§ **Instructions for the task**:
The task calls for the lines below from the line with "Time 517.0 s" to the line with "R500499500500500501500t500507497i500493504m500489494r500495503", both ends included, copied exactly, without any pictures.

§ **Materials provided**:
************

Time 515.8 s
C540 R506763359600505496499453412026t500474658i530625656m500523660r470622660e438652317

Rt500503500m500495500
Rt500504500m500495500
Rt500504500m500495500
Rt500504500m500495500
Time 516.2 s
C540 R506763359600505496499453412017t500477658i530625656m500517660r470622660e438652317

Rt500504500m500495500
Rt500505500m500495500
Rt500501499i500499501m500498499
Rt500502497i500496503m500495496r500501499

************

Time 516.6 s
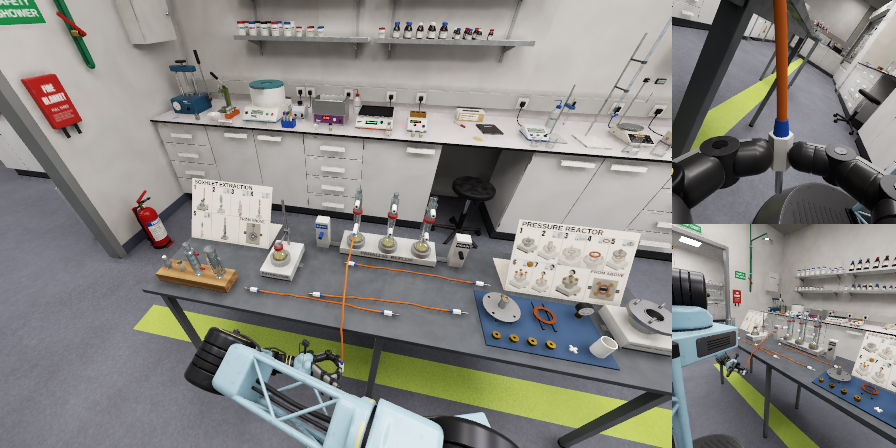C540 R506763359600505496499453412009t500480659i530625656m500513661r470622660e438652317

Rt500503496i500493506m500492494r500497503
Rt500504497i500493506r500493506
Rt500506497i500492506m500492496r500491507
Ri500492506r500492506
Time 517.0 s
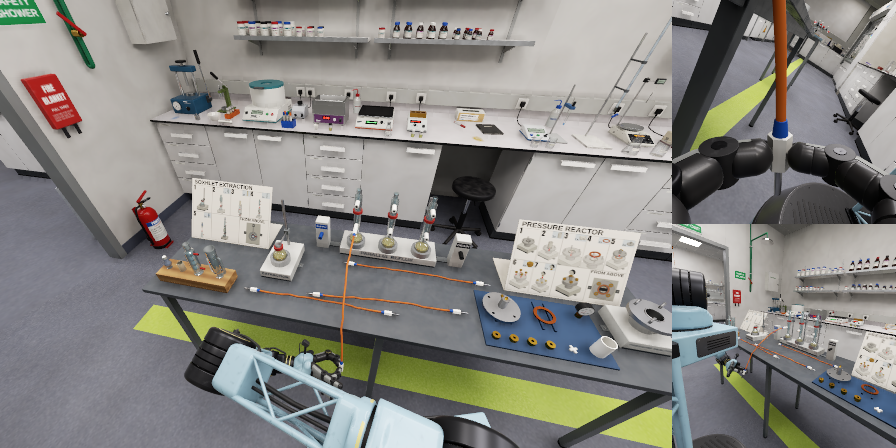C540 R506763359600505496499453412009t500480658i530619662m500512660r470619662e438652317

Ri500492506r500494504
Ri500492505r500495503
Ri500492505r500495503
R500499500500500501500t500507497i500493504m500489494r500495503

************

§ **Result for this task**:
Time 517.0 s
C540 R506763359600505496499453412009t500480658i530619662m500512660r470619662e438652317

Ri500492506r500494504
Ri500492505r500495503
Ri500492505r500495503
R500499500500500501500t500507497i500493504m500489494r500495503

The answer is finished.